Rescission under 6(2) of Wishart Act granted for wholly deficient disclosure document on summary judgment

…yet another reminder to franchisors to ensure their disclosure documents are in order and fully comply with the Arthur Wishart Act (Franchise Disclosure), 2000 (“Wishart Act”) and its regulations.

http://www.goldmanhine.com
November 23, 2010

Rescission under 6(2) of Wishart Act granted for wholly deficient disclosure document on summary judgment
(MBCO Summerhill v. MBCO Associates, 2010 ONSC 5432)
Jonathan Mesiano-Crookston

The September 28, 2010 summary judgment decision by Chapnik, J. of the Ontario Superior Court of Justice in MBCO Summerhill Inc. v. MBCO Associates Ontario Inc., MBCO Rosedale Inc. and George Elian, 2010 ONSC 5432, is yet another reminder to franchisors to ensure their disclosure documents are in order and fully comply with the Arthur Wishart Act (Franchise Disclosure), 2000 (“Wishart Act”) and its regulations.

In this case, Chapnik, J. granted summary judgment in favour of the MBCO franchisee:

  1. rescinding its franchisee agreement with the franchisor MBCO Associates Ontario Inc.;
  2. rescinding the sub-lease and related sub-lease agreements with the sub-landlord MBCO Rosedale Inc., found to be a “franchisor’s associate” within the meaning of the Wishart Act;
  3. holding George Elian, a 50% shareholder in both the franchisor and sub-landlord corporation, as being a “franchisor’s associate” within the meaning of sub-section 1(1) of the Wishart Act;
  4. ordering the Franchisor and George Elian, jointly and severally, to pay to the franchisee the sum of $146,642.42 minus $18,415.73 due to the franchisee under sub-section 6(6) of the Wishart Act;
  5. ordering payment of costs to the franchisee of $24,000.00.

The facts of this case are pretty straightforward. In September, 2007 the franchisee entered into a franchise agreement with the franchisor MBCO Associates Ontario Inc., and a sub-lease and related sub-lease documents with MBCO Rosedale Inc. The franchisee was given a document described as a disclosure document by the franchisor. However, six months after signing the franchise agreement and sub-lease, and before the restaurant was ever opened for business, the franchisee elected to rescind the franchise agreement and sub-lease on the grounds that it was never provided with a disclosure document in accordance with section 5 of the Wishart Act.

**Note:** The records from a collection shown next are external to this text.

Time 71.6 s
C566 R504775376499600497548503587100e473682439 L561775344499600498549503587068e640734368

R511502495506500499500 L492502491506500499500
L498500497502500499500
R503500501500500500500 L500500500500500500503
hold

Under sub-section 6(1) of the Wishart Act, a franchisee has the right to rescind its franchise agreement within two months of having received a disclosure document if that document did not meet the requirements of the Wishart Act. Under sub-section 6(2) of the Wishart Act, a franchisee can rescind within two years if it was not given a disclosure document at all.

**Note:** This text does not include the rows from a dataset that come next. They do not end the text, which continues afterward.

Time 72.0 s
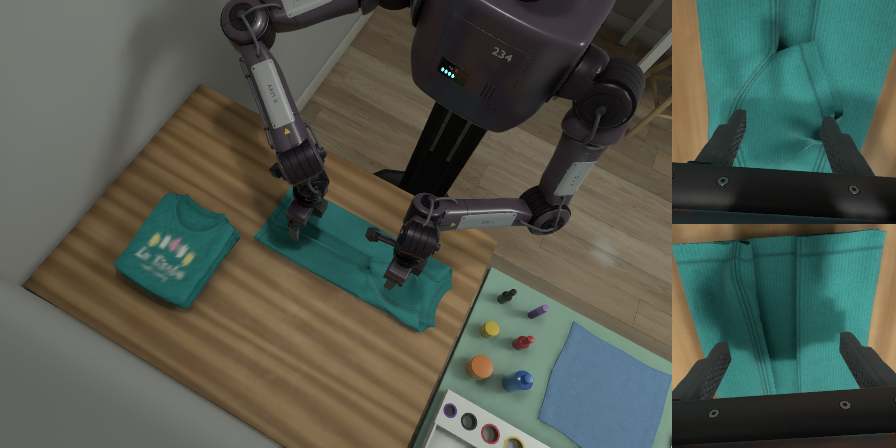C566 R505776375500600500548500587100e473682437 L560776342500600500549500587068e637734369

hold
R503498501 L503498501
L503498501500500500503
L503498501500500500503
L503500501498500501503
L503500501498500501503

The franchisee argued it was entitled to rescind its agreement under sub-section 6(2) of the Wishart Act because the disclosure document it had been given was so deficient that it was deemed at law to not be a disclosure document within the meaning of the Wishart Act. This follows from a line of earlier franchise decisions including the Ontario Court of Appeal decision in Dollar It (cited below) and Dig This Garden (also cited below).

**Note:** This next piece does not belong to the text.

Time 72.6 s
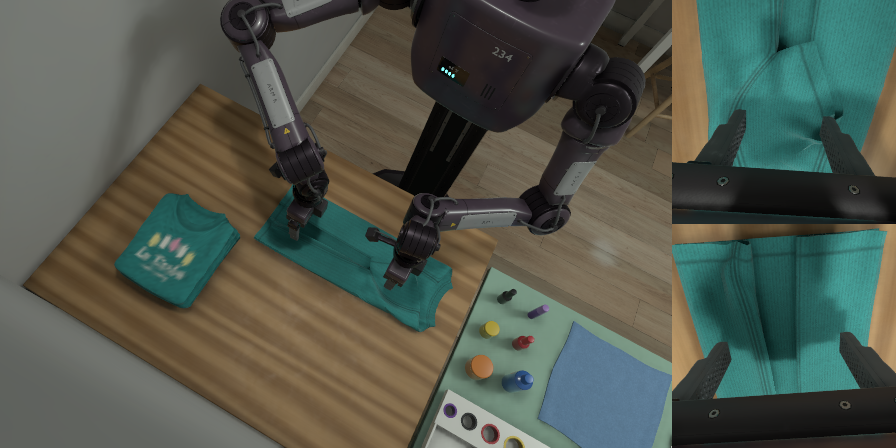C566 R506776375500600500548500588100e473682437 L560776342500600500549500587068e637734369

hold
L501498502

Unsurprisingly, the defendants disagreed. They argued that while the disclosure document might not have been perfect, the franchisee had, in fact, received one and therefore the franchisee had on two months within which to rescind under sub-section 6(1) of the Wishart Act which it had not done.

The Court agreed with the franchisee. It was clearly unimpressed with the disclosure document, which it described in the following words:

[12] The disclosure document given to the plaintiff can be described as a flyer of four and one-half pages, containing two pages of photographs; one page setting out general information concerning the neighbourhood as well as a four-item investment summary and projected financial information based on three possible scenarios.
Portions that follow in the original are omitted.